由于本人的主力语言为python,以下面试题都用python实现
面试题之二:实现Singleton模式
题目:实现一个单例模式
class Singleton(object):
_instance = None
_instance_lock = threading.Lock()
def __init__(self, *args, **kwargs):
pass
def __new__(cls, *args, **kwargs):
if cls._instance:
return cls._instance
with cls._instance_lock:
cls._instance = object.__new__(cls)
return cls._instance
面试题之三:二维数组中的查找
题目:在一个二维数组中,每一行都按照从左到右递增的顺序排序,每一列都按照从上到下递增的顺序排序。请完成一个函数,输入这样的一个二维数组和一个整数,判断数组中是否含有该整数
例如下面的数组,如果查找数字7,则返回True;如果查找数字5,则返回False
[
[1,2,8,9],
[2,4,9,12],
[4,7,10,13],
[6,8,11,15]
]
思路:
1.从左下角开始选取元素,将此元素与目标元素比较,有三种可能的情况
1)此元素与目标元素相等,返回True,程序结束
2)此元素小于目标元素,则在这个元素的右侧开始查找
3)此元素大于目标元素,则在这个元素的上侧开始查找
2.重复步骤1,直到结束,返回False
代码
def find_in_partially_sorted_matrix(matrix, num):
'''
:type matrix: List[List[int]]
:type num: int
:rtype: bool
'''
if not matrix or not matrix[0]:
return False
if num < matrix[0][0] or num > matrix[-1][-1]:
return False
i, j = len(matrix) - 1, 0
while i >= 0 and j <= len(matrix[0]) - 1:
if matrix[i][j] == num:
return True
elif matrix[i][j] < num:
j += 1
elif matrix[i][j] > num:
i -= 1
return False
if __name__ == '__main__':
matrix = [
[1, 2, 8, 9],
[2, 4, 9, 12],
[4, 7, 10, 13],
[6, 8, 11, 15]
]
#print(find_in_partially_sorted_matrix(matrix, 10))

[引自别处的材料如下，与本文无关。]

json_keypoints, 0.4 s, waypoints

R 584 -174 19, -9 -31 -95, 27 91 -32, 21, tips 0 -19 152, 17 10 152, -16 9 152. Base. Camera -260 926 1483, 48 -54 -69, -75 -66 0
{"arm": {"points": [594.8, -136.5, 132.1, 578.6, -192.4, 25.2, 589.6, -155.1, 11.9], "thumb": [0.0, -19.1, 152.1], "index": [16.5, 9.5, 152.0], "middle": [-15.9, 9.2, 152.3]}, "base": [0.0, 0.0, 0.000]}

#print(find_in_partially_sorted_matrix(matrix, 4))
#print(find_in_partially_sorted_matrix(matrix, 15))
#print(find_in_partially_sorted_matrix(matrix, 9))
#print(find_in_partially_sorted_matrix(matrix, 5))

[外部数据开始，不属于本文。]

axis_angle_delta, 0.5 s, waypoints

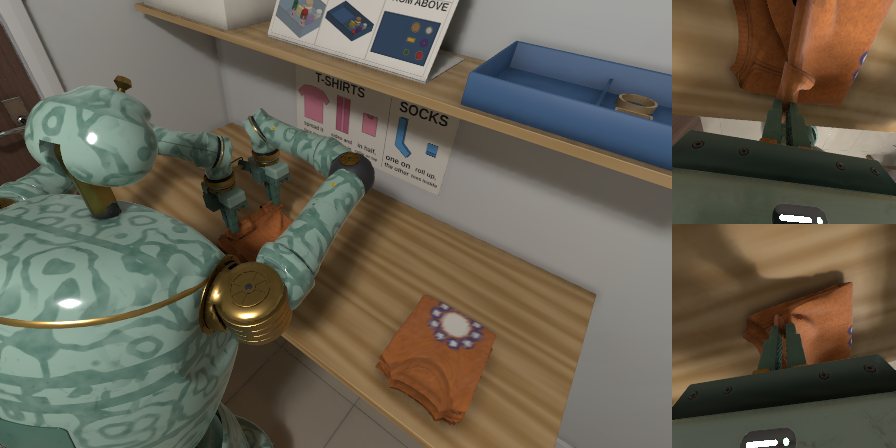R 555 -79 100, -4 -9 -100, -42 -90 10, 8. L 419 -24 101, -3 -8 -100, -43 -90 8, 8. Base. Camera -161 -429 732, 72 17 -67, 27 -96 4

#print(find_in_partially_sorted_matrix(matrix, -1))
#print(find_in_partially_sorted_matrix(matrix, 1))
#print(find_in_partially_sorted_matrix(matrix, 18))
matrix = [
[-2, 1, 5, 9]
]
#print(find_in_partially_sorted_matrix(matrix, -2))
#print(find_in_partially_sorted_matrix(matrix, 5))

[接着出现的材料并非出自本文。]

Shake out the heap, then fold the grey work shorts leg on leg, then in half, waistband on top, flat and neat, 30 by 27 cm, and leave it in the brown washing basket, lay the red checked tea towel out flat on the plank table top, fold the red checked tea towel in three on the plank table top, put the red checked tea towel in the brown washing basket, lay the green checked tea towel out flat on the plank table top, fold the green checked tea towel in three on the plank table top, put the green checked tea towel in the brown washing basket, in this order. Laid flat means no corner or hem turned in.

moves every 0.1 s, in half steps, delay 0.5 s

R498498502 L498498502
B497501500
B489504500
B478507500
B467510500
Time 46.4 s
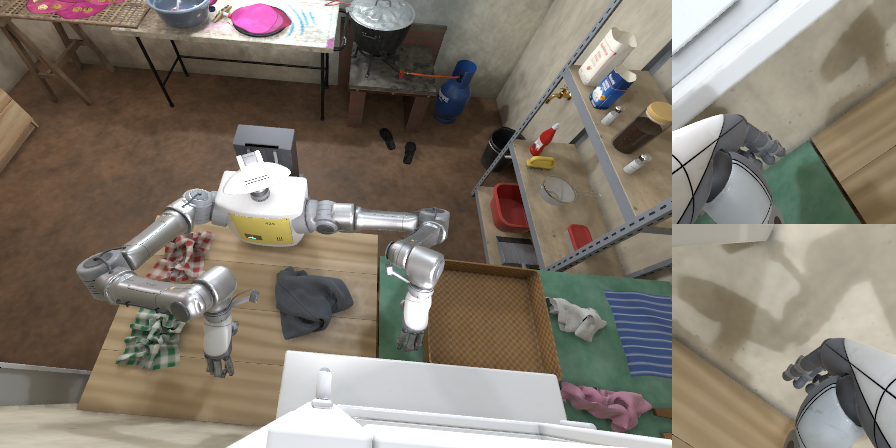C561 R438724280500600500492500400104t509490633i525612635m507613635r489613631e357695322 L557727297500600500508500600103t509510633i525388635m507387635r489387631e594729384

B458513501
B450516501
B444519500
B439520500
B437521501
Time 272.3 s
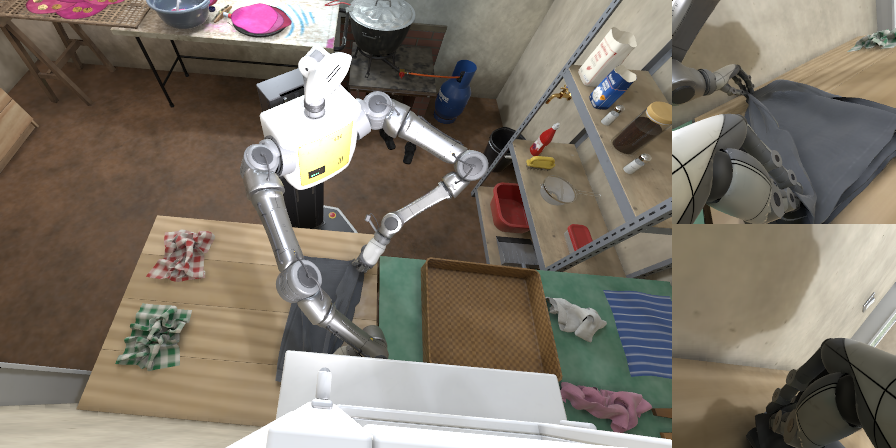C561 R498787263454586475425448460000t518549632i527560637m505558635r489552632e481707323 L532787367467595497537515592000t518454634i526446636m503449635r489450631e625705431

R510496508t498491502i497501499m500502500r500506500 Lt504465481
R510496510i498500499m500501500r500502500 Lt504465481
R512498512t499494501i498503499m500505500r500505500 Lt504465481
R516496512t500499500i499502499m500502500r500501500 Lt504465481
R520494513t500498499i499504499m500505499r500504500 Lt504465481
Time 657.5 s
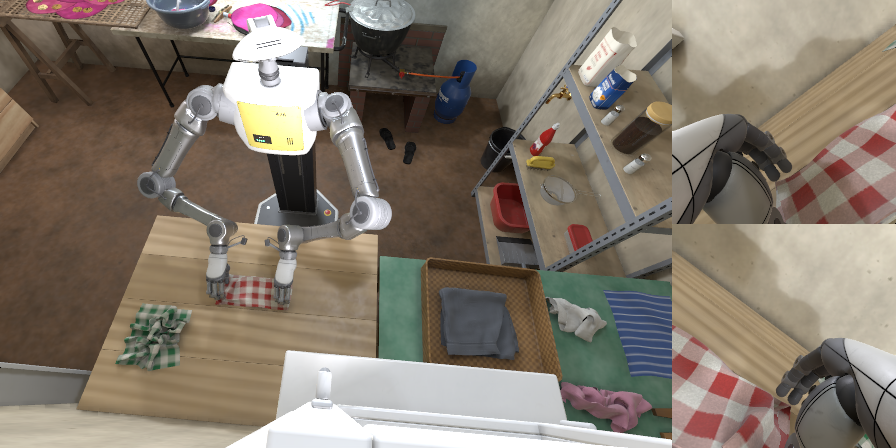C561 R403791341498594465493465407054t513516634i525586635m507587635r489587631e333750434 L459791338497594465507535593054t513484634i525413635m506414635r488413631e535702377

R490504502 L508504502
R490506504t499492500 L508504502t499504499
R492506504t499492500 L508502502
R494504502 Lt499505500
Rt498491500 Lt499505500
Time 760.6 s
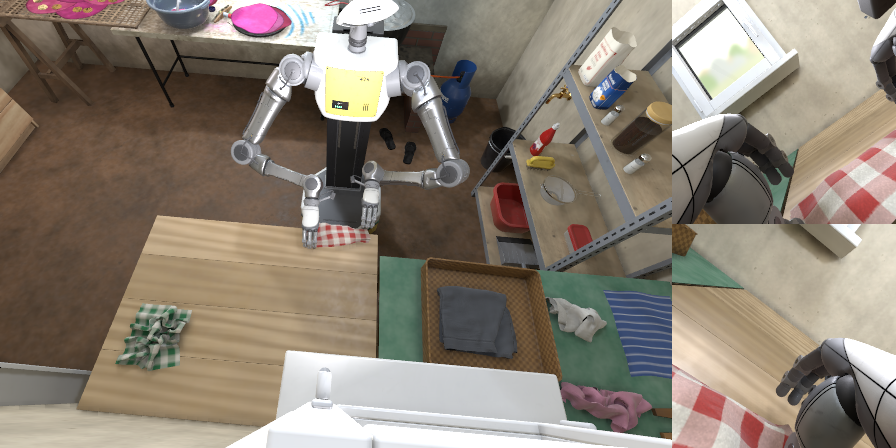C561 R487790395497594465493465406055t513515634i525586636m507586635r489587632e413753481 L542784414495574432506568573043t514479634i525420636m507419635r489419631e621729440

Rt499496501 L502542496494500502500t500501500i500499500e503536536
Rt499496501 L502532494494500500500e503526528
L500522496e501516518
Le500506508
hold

#print(find_in_partially_sorted_matrix(matrix, 9))
#print(find_in_partially_sorted_matrix(matrix, -1))
#print(find_in_partially_sorted_matrix(matrix, -3))
#print(find_in_partially_sorted_matrix(matrix, 10))
matrix = [
[-5,],
[-2,],
[3,],
[6,],
[8,]
]
#print(find_in_partially_sorted_matrix(matrix, 0))
#print(find_in_partially_sorted_matrix(matrix, -8))
#print(find_in_partially_sorted_matrix(matrix, 6))
#print(find_in_partially_sorted_matrix(matrix, 8))
#print(find_in_partially_sorted_matrix(matrix, -5))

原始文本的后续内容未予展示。